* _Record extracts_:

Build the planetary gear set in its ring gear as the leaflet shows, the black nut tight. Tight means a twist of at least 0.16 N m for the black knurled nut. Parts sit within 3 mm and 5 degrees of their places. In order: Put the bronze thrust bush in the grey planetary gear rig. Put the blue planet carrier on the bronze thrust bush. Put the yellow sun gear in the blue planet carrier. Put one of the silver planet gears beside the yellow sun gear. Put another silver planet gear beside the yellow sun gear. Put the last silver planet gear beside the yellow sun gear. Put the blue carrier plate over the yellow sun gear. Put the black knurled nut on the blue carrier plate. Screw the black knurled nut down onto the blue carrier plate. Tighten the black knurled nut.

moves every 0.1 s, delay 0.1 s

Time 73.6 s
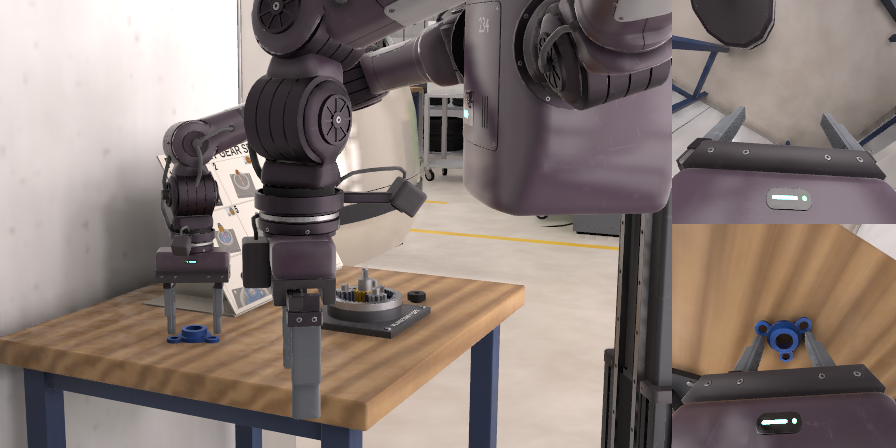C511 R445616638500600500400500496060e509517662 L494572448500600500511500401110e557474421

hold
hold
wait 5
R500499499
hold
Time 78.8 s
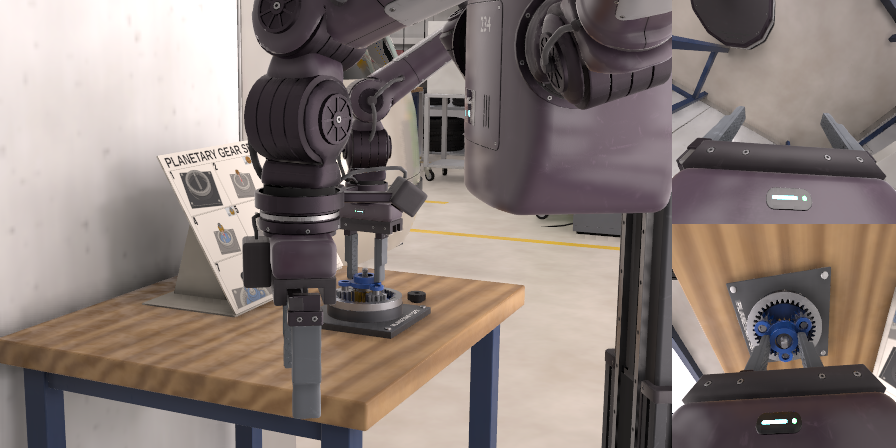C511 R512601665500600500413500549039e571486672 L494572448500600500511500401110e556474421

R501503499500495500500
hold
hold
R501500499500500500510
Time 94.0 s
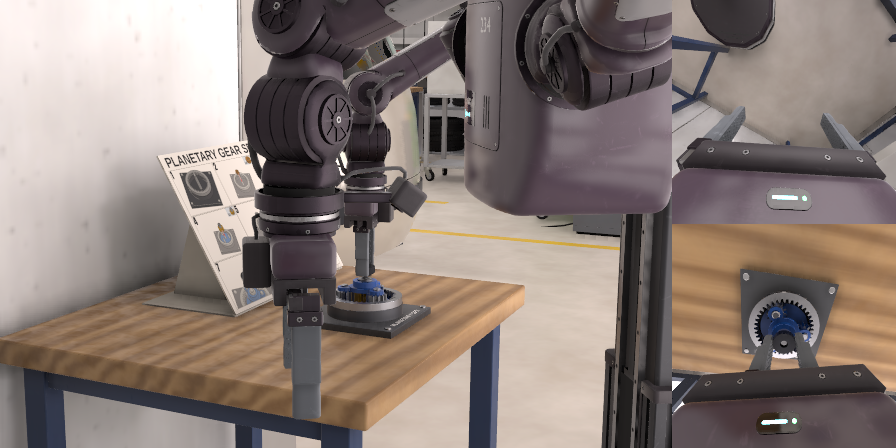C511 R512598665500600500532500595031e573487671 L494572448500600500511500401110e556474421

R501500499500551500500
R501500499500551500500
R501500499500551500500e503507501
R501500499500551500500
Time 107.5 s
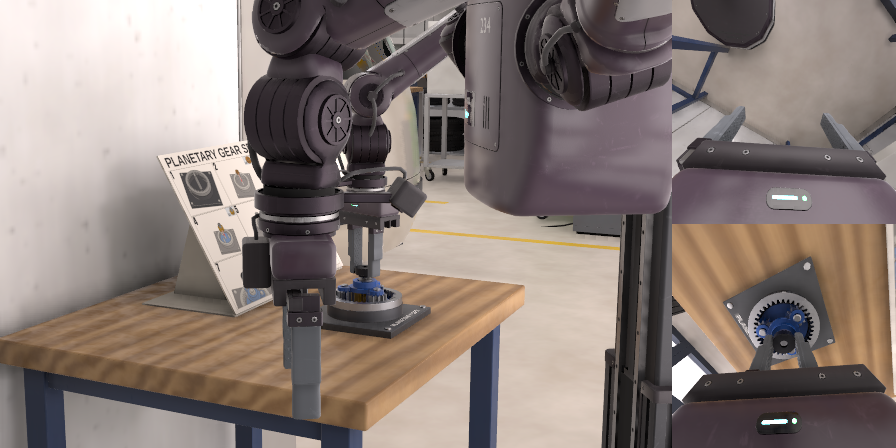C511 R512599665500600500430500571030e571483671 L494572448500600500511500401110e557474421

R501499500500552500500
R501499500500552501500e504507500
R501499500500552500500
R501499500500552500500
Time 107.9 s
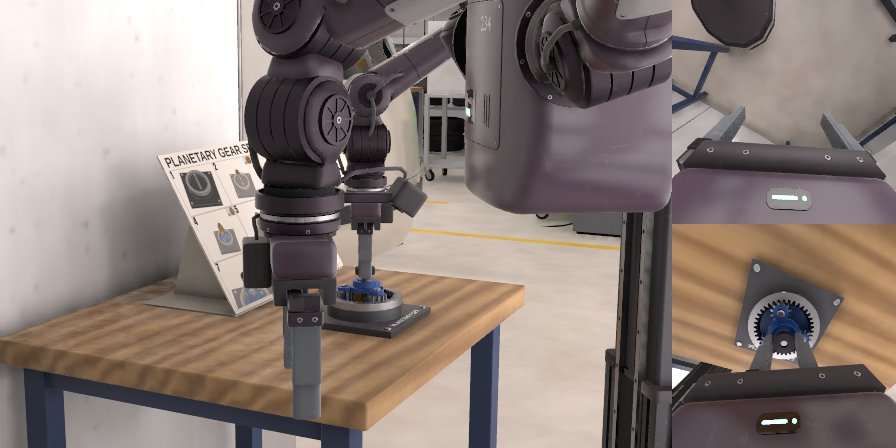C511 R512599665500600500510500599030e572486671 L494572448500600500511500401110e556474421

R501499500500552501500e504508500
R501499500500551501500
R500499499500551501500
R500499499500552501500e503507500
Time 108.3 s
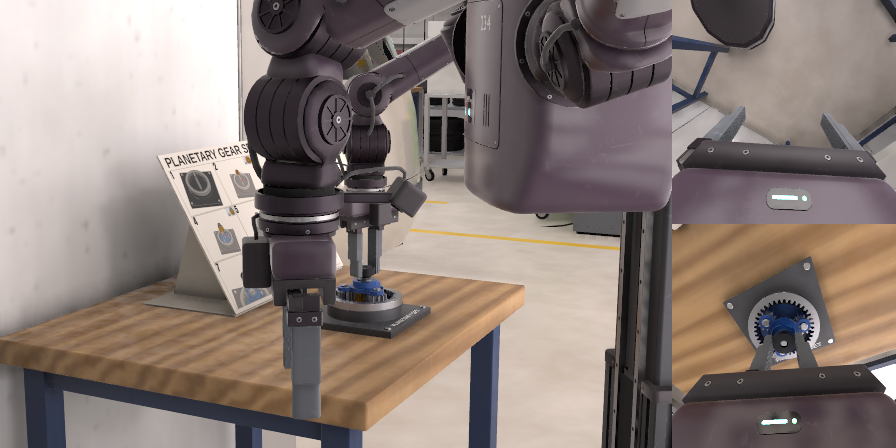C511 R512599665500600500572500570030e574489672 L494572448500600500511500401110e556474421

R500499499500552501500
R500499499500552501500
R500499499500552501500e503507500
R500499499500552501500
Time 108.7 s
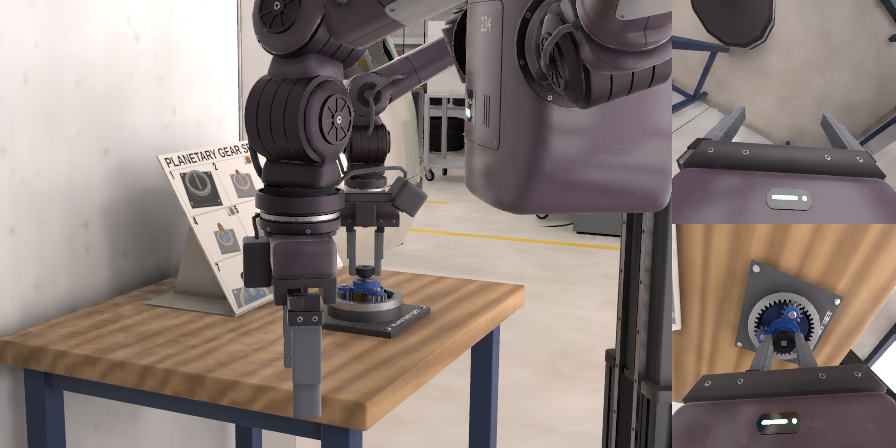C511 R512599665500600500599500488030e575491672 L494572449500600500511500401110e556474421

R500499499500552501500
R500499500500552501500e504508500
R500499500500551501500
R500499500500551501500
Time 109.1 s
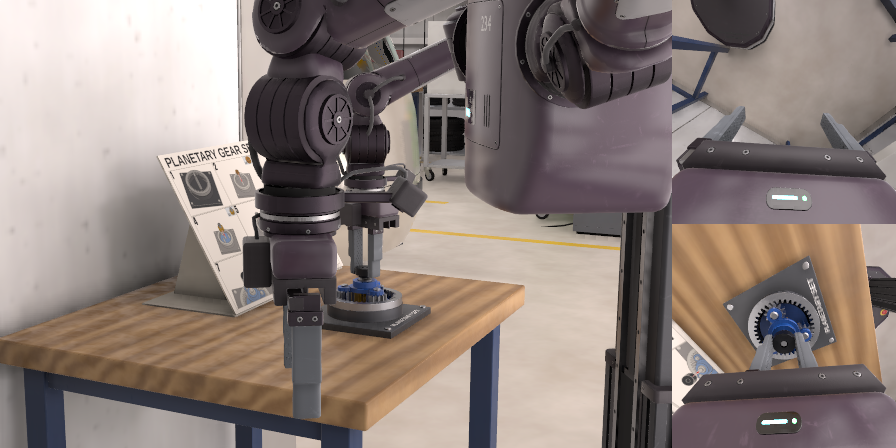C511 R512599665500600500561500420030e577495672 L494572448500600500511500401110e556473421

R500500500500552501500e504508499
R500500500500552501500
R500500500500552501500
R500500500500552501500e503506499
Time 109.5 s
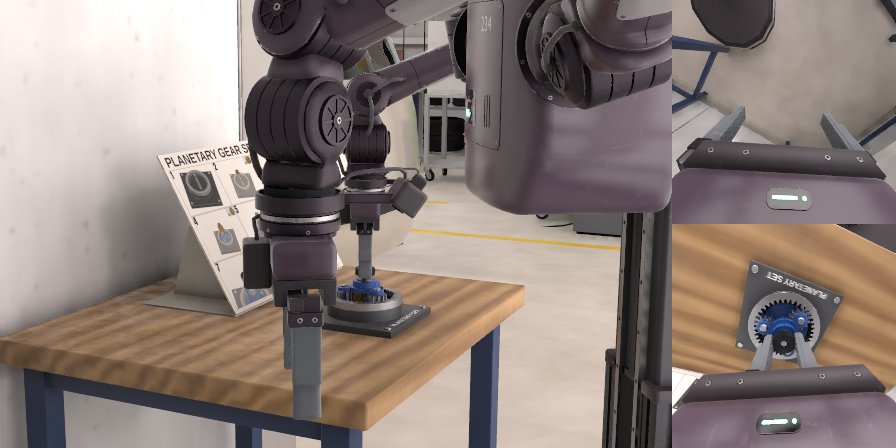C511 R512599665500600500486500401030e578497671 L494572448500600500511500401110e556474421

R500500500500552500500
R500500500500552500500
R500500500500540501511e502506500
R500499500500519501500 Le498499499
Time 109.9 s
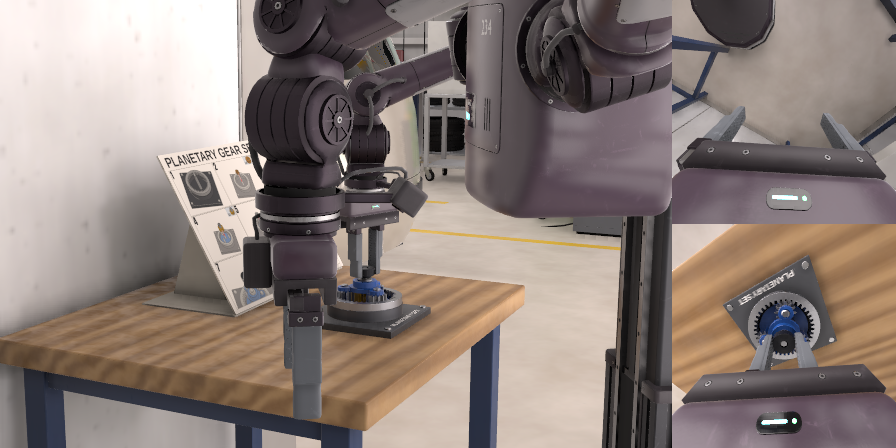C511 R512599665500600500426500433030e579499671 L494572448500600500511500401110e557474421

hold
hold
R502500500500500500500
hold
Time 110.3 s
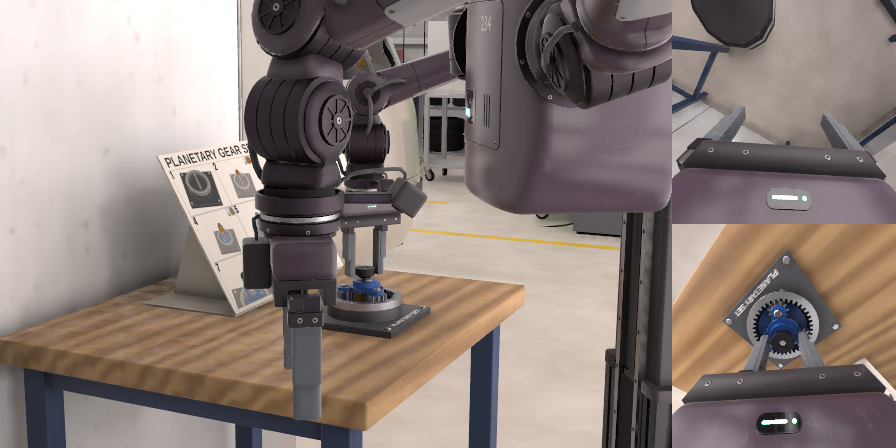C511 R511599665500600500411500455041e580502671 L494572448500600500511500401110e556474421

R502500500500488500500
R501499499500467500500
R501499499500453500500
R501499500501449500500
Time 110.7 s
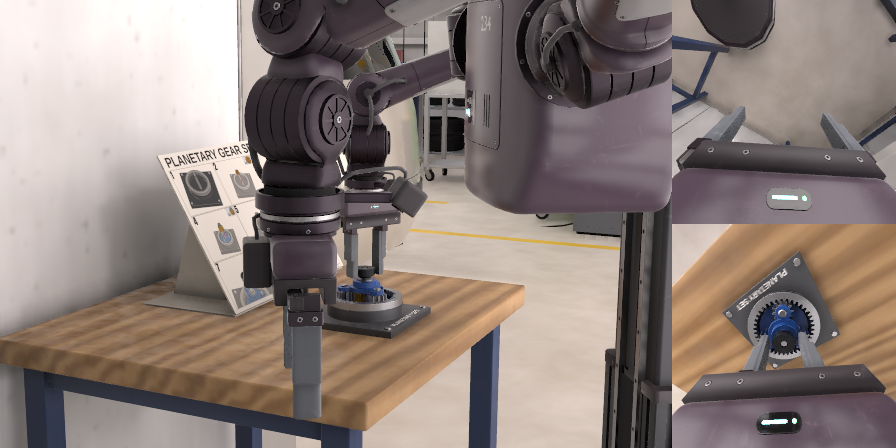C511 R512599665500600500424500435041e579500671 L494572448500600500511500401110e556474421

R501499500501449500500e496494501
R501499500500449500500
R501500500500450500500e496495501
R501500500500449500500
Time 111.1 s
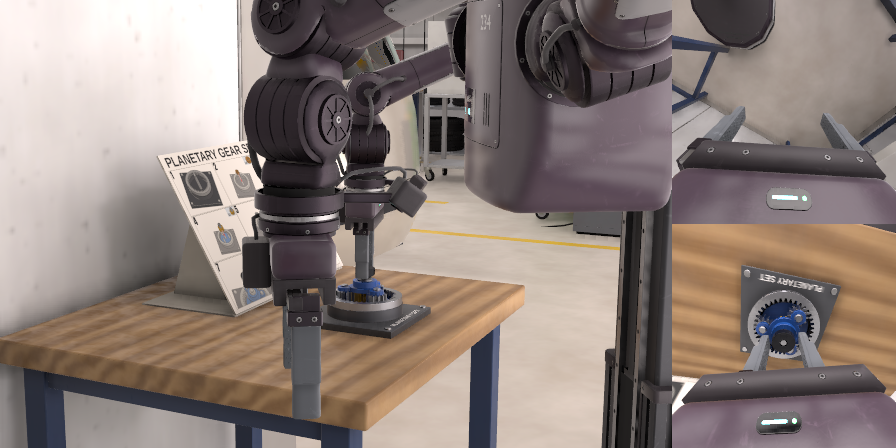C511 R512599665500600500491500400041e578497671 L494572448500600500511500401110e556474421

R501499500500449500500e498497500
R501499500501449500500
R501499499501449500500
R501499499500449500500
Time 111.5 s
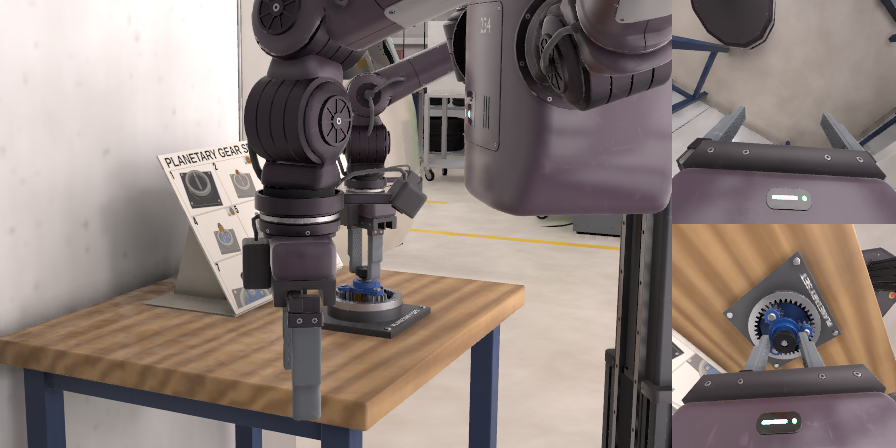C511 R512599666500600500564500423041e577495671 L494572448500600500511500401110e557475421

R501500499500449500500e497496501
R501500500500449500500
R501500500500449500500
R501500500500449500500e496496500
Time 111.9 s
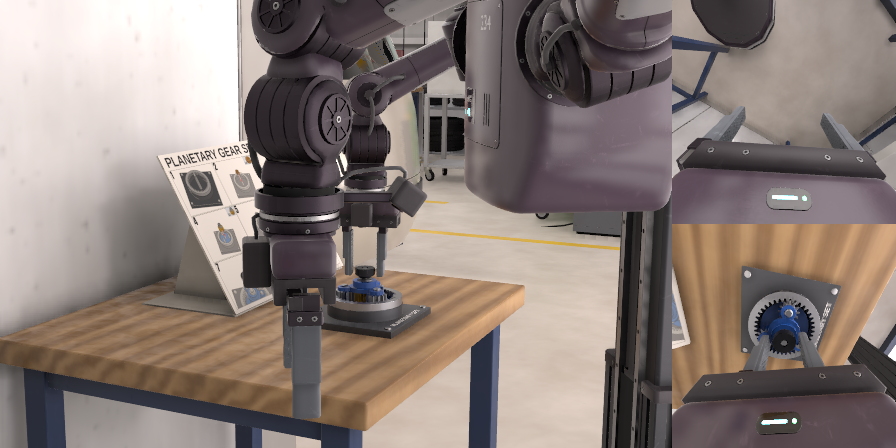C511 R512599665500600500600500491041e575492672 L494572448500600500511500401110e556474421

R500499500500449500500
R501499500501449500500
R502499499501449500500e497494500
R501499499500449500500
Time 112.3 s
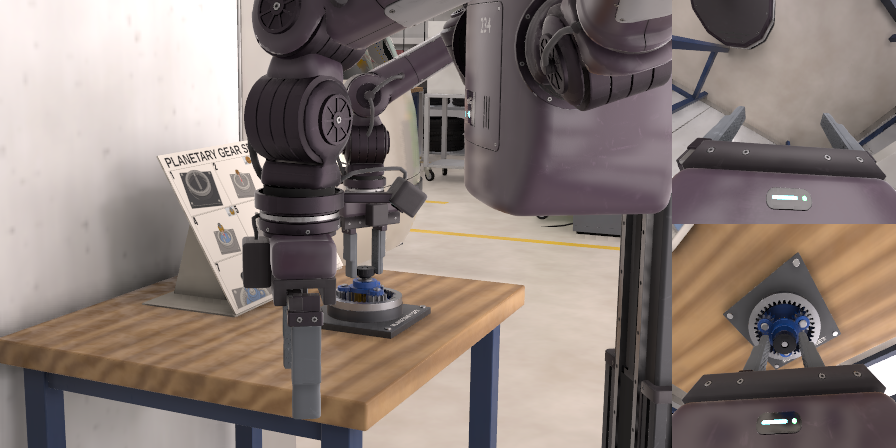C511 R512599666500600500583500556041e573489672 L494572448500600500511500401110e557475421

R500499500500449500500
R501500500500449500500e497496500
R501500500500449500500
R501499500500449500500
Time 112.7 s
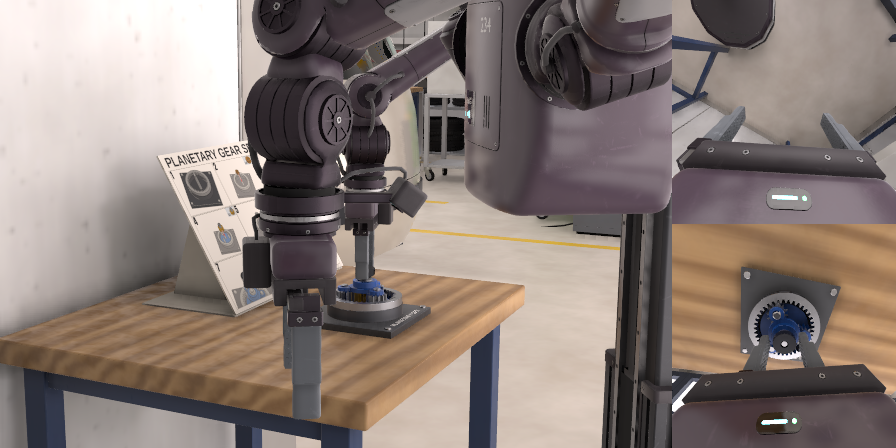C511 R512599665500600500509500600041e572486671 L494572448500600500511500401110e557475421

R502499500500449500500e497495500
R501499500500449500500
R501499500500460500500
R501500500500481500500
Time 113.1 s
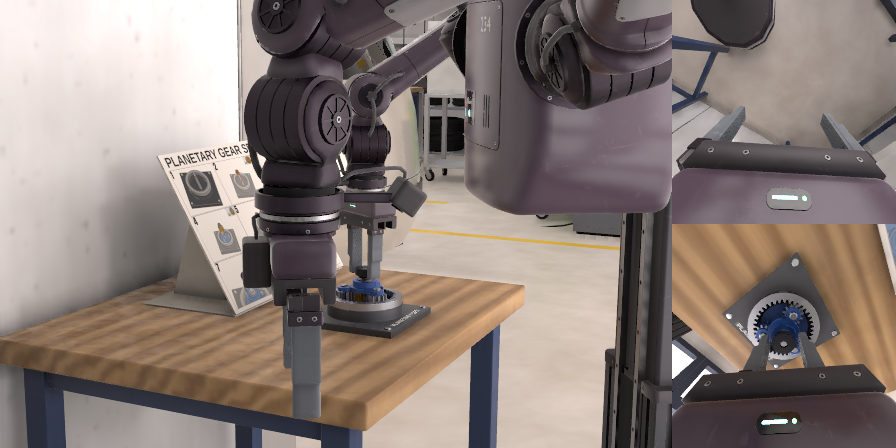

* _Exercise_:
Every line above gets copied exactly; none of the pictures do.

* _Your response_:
Build the planetary gear set in its ring gear as the leaflet shows, the black nut tight. Tight means a twist of at least 0.16 N m for the black knurled nut. Parts sit within 3 mm and 5 degrees of their places. In order: Put the bronze thrust bush in the grey planetary gear rig. Put the blue planet carrier on the bronze thrust bush. Put the yellow sun gear in the blue planet carrier. Put one of the silver planet gears beside the yellow sun gear. Put another silver planet gear beside the yellow sun gear. Put the last silver planet gear beside the yellow sun gear. Put the blue carrier plate over the yellow sun gear. Put the black knurled nut on the blue carrier plate. Screw the black knurled nut down onto the blue carrier plate. Tighten the black knurled nut.

moves every 0.1 s, delay 0.1 s

Time 73.6 s
C511 R445616638500600500400500496060e509517662 L494572448500600500511500401110e557474421

hold
hold
wait 5
R500499499
hold
Time 78.8 s
C511 R512601665500600500413500549039e571486672 L494572448500600500511500401110e556474421

R501503499500495500500
hold
hold
R501500499500500500510
Time 94.0 s
C511 R512598665500600500532500595031e573487671 L494572448500600500511500401110e556474421

R501500499500551500500
R501500499500551500500
R501500499500551500500e503507501
R501500499500551500500
Time 107.5 s
C511 R512599665500600500430500571030e571483671 L494572448500600500511500401110e557474421

R501499500500552500500
R501499500500552501500e504507500
R501499500500552500500
R501499500500552500500
Time 107.9 s
C511 R512599665500600500510500599030e572486671 L494572448500600500511500401110e556474421

R501499500500552501500e504508500
R501499500500551501500
R500499499500551501500
R500499499500552501500e503507500
Time 108.3 s
C511 R512599665500600500572500570030e574489672 L494572448500600500511500401110e556474421

R500499499500552501500
R500499499500552501500
R500499499500552501500e503507500
R500499499500552501500
Time 108.7 s
C511 R512599665500600500599500488030e575491672 L494572449500600500511500401110e556474421

R500499499500552501500
R500499500500552501500e504508500
R500499500500551501500
R500499500500551501500
Time 109.1 s
C511 R512599665500600500561500420030e577495672 L494572448500600500511500401110e556473421

R500500500500552501500e504508499
R500500500500552501500
R500500500500552501500
R500500500500552501500e503506499
Time 109.5 s
C511 R512599665500600500486500401030e578497671 L494572448500600500511500401110e556474421

R500500500500552500500
R500500500500552500500
R500500500500540501511e502506500
R500499500500519501500 Le498499499
Time 109.9 s
C511 R512599665500600500426500433030e579499671 L494572448500600500511500401110e557474421

hold
hold
R502500500500500500500
hold
Time 110.3 s
C511 R511599665500600500411500455041e580502671 L494572448500600500511500401110e556474421

R502500500500488500500
R501499499500467500500
R501499499500453500500
R501499500501449500500
Time 110.7 s
C511 R512599665500600500424500435041e579500671 L494572448500600500511500401110e556474421

R501499500501449500500e496494501
R501499500500449500500
R501500500500450500500e496495501
R501500500500449500500
Time 111.1 s
C511 R512599665500600500491500400041e578497671 L494572448500600500511500401110e556474421

R501499500500449500500e498497500
R501499500501449500500
R501499499501449500500
R501499499500449500500
Time 111.5 s
C511 R512599666500600500564500423041e577495671 L494572448500600500511500401110e557475421

R501500499500449500500e497496501
R501500500500449500500
R501500500500449500500
R501500500500449500500e496496500
Time 111.9 s
C511 R512599665500600500600500491041e575492672 L494572448500600500511500401110e556474421

R500499500500449500500
R501499500501449500500
R502499499501449500500e497494500
R501499499500449500500
Time 112.3 s
C511 R512599666500600500583500556041e573489672 L494572448500600500511500401110e557475421

R500499500500449500500
R501500500500449500500e497496500
R501500500500449500500
R501499500500449500500
Time 112.7 s
C511 R512599665500600500509500600041e572486671 L494572448500600500511500401110e557475421

R502499500500449500500e497495500
R501499500500449500500
R501499500500460500500
R501500500500481500500
Time 113.1 s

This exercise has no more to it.